Syria, already on its knees after almost a decade of civil war, is facing an economic crisis. The country’s president, Bashar al-Assad, does not control all of its territory — much of it was wrested from his regime by opposition groups during the conflict. The government in Damascus — repeatedly accused of war crimes and human rights abuses — will rely on GAVI, the vaccine alliance that co-leads COVAX. Opposition groups in Syria’s largely Kurdish northeast, and rebel-controlled northwest will do the same.
In war-torn Yemen, suffering a devastating humanitarian crisis, rival governments in the country’s south and north appear to have only a vague notion of what the vaccine rollout will look like.
In Aden, the seat of the Saudi-backed government, Deputy Health Minister Dr. Ishraq Al-Subei said that Yemen may receive its first batch of the vaccine in March, but that shipment will cover only 20% of the country. It is unclear if this will include territories controlled by Houthi rebels, recently designated terrorists by the former Trump administration.
In Israel and the Palestinian territories, region-wide vaccine disparities also come into sharp focus. Israel’s world-leading vaccination campaign, which is on course to meet the government’s target of inoculating the entire country by the end of March, leaves at least 4.5 million Palestinians living in the West Bank and Gaza behind.
So far none have had the injections, and most are unlikely to get them any time soon — because there is no Covid-19 vaccination campaign in the Palestinian territories.
According to United Nations experts, a policy of immunization that differentiates between those with Israeli IDs, and those without, is “unacceptable.”
A UN expert report, published by the UN’s Office High Commissioner for Human Rights in January, says that Israel is the occupying power in and over Gaza and the West Bank, and has been since 1967, and is thereby ultimately responsible for the health care of those living under occupation.
Israel disagrees, pointing to the Oslo accords, signed in the mid-1990s with the Palestine Liberation Organization, which led to the creation of the Palestinian Authority (PA). Included in the first of those agreements is a clause that hands responsibility to the PA for the health of all Palestinians under its civil administration.
Israeli Health Minister Yuli Edelstein told CNN: “If we’ll get to the situation where everyone in the country who wants to be vaccinated is vaccinated, we will be more than ready to share the vaccines with our neighbors.”

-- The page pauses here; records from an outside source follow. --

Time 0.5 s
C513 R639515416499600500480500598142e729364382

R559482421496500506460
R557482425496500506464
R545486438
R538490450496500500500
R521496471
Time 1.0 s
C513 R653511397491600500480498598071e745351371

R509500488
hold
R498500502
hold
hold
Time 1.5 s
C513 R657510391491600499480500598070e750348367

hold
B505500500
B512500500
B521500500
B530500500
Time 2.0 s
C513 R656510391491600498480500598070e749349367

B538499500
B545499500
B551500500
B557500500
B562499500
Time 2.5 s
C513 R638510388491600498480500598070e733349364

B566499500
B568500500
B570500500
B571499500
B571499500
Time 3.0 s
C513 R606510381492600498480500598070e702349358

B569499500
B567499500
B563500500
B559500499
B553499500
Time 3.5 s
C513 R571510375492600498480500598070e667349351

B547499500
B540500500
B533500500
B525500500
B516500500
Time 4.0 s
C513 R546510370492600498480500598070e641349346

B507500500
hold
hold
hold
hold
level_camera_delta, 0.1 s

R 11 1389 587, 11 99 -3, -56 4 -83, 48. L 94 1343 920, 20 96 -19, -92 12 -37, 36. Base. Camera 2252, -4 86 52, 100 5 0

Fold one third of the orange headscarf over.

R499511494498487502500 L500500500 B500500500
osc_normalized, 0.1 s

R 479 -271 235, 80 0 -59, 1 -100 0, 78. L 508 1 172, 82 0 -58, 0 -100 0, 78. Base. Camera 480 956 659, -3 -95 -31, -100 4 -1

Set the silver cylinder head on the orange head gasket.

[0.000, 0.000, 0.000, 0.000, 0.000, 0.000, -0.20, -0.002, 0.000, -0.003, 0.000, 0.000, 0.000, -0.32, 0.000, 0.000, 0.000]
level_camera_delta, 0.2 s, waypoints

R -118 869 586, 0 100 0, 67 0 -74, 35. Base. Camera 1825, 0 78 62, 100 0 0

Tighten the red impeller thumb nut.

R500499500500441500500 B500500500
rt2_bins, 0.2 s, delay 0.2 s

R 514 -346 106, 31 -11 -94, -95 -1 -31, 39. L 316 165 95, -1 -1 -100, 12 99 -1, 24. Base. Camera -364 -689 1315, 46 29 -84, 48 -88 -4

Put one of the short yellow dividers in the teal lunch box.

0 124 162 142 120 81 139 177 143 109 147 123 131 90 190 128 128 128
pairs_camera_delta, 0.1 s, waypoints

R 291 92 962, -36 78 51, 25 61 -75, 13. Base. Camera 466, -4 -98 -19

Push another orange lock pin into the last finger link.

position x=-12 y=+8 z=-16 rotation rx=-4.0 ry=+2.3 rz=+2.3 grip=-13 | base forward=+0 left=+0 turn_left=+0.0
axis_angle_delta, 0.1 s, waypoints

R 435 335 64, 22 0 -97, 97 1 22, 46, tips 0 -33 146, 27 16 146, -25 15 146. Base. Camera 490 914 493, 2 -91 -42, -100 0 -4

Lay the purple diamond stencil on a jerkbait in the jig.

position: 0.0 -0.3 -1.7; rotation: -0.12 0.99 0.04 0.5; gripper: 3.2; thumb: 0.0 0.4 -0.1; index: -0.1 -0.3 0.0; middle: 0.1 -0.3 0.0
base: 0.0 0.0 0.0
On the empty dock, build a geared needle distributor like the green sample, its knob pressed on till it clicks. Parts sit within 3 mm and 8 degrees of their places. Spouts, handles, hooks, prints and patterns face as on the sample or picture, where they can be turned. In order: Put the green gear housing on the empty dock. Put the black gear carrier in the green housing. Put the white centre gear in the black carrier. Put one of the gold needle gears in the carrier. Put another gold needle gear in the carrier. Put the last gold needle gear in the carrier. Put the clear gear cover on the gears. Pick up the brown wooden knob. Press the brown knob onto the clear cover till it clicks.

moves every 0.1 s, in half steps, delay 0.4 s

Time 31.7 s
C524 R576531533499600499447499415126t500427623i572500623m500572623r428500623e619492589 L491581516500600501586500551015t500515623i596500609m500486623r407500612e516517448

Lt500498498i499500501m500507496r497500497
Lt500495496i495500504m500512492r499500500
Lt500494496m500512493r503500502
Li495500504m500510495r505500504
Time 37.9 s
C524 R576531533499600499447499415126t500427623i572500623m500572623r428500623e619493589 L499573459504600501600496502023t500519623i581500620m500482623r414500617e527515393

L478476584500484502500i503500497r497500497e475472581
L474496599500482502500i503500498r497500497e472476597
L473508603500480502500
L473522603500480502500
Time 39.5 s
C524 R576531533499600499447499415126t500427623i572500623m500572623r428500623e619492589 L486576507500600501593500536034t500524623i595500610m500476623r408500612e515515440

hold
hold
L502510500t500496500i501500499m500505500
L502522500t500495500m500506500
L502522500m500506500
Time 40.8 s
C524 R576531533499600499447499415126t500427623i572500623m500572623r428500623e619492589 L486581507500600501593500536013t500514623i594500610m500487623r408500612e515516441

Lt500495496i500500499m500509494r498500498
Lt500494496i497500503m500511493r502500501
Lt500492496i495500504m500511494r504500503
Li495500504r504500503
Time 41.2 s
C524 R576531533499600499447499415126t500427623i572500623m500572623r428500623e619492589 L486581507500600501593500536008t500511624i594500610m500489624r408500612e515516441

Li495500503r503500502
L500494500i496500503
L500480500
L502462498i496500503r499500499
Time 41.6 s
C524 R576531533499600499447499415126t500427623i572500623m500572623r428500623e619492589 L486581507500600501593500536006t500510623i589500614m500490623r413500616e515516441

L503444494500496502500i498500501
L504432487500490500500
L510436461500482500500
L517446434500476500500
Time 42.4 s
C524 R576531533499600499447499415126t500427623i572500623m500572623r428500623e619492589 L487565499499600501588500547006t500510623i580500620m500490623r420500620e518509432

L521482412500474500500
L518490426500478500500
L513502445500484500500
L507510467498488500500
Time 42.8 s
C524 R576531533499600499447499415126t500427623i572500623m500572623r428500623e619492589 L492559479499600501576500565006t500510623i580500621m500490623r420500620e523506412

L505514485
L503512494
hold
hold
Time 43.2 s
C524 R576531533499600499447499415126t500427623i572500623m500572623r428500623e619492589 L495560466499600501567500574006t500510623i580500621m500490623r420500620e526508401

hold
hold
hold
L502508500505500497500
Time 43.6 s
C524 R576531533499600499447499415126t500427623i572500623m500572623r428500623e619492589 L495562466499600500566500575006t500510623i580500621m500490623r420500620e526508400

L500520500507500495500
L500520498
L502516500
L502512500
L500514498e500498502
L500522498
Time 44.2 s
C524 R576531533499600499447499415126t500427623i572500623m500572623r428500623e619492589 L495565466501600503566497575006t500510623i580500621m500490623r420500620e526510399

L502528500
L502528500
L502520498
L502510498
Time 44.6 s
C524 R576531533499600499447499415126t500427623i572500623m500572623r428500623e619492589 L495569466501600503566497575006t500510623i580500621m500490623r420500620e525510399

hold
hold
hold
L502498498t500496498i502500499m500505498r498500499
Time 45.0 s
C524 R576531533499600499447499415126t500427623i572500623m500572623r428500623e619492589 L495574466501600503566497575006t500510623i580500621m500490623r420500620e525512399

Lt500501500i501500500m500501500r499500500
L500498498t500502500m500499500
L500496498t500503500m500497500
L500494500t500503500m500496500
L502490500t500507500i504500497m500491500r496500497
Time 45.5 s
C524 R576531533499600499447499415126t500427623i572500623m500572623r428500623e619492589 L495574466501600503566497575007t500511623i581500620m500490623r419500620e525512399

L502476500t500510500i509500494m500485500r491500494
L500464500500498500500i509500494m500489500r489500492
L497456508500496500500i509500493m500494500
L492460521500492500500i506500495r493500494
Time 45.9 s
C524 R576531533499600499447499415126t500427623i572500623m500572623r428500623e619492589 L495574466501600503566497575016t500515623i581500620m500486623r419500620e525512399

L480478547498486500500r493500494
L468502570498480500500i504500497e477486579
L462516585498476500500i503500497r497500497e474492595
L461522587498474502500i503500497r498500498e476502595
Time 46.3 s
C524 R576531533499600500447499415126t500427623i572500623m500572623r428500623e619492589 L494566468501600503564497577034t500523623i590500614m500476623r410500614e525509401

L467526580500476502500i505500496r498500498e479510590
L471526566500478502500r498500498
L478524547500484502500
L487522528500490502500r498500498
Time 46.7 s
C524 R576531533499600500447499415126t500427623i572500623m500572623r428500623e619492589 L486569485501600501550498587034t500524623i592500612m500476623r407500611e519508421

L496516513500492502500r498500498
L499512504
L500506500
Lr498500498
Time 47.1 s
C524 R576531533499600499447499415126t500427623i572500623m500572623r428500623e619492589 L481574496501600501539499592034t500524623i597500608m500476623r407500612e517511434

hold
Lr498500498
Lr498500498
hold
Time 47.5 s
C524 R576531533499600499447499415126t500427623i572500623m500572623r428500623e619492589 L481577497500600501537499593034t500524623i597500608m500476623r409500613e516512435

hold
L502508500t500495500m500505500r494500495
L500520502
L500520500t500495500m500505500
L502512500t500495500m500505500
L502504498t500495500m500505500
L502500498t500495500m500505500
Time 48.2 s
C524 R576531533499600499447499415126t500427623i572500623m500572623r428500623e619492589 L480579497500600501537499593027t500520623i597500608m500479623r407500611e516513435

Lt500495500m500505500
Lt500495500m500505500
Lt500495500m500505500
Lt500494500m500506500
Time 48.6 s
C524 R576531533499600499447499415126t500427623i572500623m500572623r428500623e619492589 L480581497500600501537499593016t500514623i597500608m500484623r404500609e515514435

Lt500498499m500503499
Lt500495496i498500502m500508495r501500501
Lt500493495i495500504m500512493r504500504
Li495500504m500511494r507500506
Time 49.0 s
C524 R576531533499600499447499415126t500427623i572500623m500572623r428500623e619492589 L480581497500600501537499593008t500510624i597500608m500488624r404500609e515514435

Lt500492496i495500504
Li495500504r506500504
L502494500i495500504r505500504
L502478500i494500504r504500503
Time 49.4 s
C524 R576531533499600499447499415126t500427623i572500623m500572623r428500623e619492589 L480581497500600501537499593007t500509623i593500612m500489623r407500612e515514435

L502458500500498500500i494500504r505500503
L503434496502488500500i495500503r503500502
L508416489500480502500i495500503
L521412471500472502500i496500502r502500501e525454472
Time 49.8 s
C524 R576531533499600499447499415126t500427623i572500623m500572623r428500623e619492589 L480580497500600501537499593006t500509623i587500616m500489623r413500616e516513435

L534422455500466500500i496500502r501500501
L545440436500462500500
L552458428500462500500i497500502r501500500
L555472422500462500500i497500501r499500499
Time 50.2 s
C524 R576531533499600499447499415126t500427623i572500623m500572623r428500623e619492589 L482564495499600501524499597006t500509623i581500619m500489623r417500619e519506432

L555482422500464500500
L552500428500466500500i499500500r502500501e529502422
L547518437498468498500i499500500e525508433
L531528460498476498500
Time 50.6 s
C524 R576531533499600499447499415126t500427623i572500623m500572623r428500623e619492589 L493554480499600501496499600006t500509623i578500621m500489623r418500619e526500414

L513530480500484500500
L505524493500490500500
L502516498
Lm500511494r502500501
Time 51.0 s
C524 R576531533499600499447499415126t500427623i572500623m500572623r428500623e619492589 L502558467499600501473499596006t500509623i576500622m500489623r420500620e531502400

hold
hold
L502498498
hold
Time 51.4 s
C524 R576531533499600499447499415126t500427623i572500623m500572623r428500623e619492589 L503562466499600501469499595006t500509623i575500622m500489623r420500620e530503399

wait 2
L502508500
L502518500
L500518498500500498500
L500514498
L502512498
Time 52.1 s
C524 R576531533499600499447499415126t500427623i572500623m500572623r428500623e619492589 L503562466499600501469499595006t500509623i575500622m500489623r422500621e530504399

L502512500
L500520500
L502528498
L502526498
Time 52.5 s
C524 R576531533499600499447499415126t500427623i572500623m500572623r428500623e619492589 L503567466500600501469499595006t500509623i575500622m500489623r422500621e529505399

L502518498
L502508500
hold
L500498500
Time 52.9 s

The Palestinian Authority health minister, Dr. Mai Al-Kaileh, says they expect to get hold of the Covid-19 vaccine by the end of March, but that there is no specific date set yet for their arrival. The ministry says it has contracts with four companies producing the vaccine. These vaccines will cover 70% of the Palestinian population and the WHO will provide doses for a further 20%, the PA said in a January 9 statement.
‘The beginning of a new era’
According to Hutin, the WHO has approached rich countries, including the Gulf nations, to share their doses, and that they have complied but that it’s still a work in progress.
Abu Dhabi’s Department of Health launched a local collaboration called the Hope Consortium, which is set to deliver 18 billion vaccine doses globally by the end of 2021.
The undersecretary at the department, Jamal Mohamed Al Kabbi told CNN’s Becky Anderson that the plan represents a complete supply chain solution to address and facilitate vaccine availability across the world.
Bernaert told CNN despite the delay in vaccinations in lower-income countries, he is more optimistic than he was a few months ago.
“Are we going to be able to vaccinate everyone in 2021? No, I don’t think so. Is the vaccination tale going to continue in 2022, or even 2023? Yes, I think so. But what we’ve managed to do so far is a sign that we may be at the beginning of a new era.”